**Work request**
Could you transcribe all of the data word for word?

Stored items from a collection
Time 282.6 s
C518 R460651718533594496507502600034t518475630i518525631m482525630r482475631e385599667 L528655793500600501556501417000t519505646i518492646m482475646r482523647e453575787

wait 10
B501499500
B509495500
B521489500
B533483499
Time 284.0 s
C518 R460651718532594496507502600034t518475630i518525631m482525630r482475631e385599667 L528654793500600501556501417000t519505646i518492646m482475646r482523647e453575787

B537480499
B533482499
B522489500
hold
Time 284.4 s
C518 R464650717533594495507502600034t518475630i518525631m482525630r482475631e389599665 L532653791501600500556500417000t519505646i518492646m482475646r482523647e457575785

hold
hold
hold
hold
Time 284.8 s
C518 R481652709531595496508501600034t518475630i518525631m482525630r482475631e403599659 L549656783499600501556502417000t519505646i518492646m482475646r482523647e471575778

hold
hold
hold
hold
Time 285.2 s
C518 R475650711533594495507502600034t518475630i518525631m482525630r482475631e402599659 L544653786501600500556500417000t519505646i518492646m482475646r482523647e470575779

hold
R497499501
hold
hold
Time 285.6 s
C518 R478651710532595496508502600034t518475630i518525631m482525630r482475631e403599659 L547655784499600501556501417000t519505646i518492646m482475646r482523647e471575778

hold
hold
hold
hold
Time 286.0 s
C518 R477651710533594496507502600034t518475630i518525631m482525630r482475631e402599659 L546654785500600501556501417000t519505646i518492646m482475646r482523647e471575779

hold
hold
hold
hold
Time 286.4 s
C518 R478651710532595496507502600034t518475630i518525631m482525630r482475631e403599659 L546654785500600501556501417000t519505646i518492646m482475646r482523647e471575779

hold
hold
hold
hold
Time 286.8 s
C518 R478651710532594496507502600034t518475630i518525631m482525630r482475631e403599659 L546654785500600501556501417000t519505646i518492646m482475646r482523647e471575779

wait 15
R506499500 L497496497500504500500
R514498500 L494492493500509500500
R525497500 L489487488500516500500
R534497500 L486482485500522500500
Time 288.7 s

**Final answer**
Time 282.6 s
C518 R460651718533594496507502600034t518475630i518525631m482525630r482475631e385599667 L528655793500600501556501417000t519505646i518492646m482475646r482523647e453575787

wait 10
B501499500
B509495500
B521489500
B533483499
Time 284.0 s
C518 R460651718532594496507502600034t518475630i518525631m482525630r482475631e385599667 L528654793500600501556501417000t519505646i518492646m482475646r482523647e453575787

B537480499
B533482499
B522489500
hold
Time 284.4 s
C518 R464650717533594495507502600034t518475630i518525631m482525630r482475631e389599665 L532653791501600500556500417000t519505646i518492646m482475646r482523647e457575785

hold
hold
hold
hold
Time 284.8 s
C518 R481652709531595496508501600034t518475630i518525631m482525630r482475631e403599659 L549656783499600501556502417000t519505646i518492646m482475646r482523647e471575778

hold
hold
hold
hold
Time 285.2 s
C518 R475650711533594495507502600034t518475630i518525631m482525630r482475631e402599659 L544653786501600500556500417000t519505646i518492646m482475646r482523647e470575779

hold
R497499501
hold
hold
Time 285.6 s
C518 R478651710532595496508502600034t518475630i518525631m482525630r482475631e403599659 L547655784499600501556501417000t519505646i518492646m482475646r482523647e471575778

hold
hold
hold
hold
Time 286.0 s
C518 R477651710533594496507502600034t518475630i518525631m482525630r482475631e402599659 L546654785500600501556501417000t519505646i518492646m482475646r482523647e471575779

hold
hold
hold
hold
Time 286.4 s
C518 R478651710532595496507502600034t518475630i518525631m482525630r482475631e403599659 L546654785500600501556501417000t519505646i518492646m482475646r482523647e471575779

hold
hold
hold
hold
Time 286.8 s
C518 R478651710532594496507502600034t518475630i518525631m482525630r482475631e403599659 L546654785500600501556501417000t519505646i518492646m482475646r482523647e471575779

wait 15
R506499500 L497496497500504500500
R514498500 L494492493500509500500
R525497500 L489487488500516500500
R534497500 L486482485500522500500
Time 288.7 s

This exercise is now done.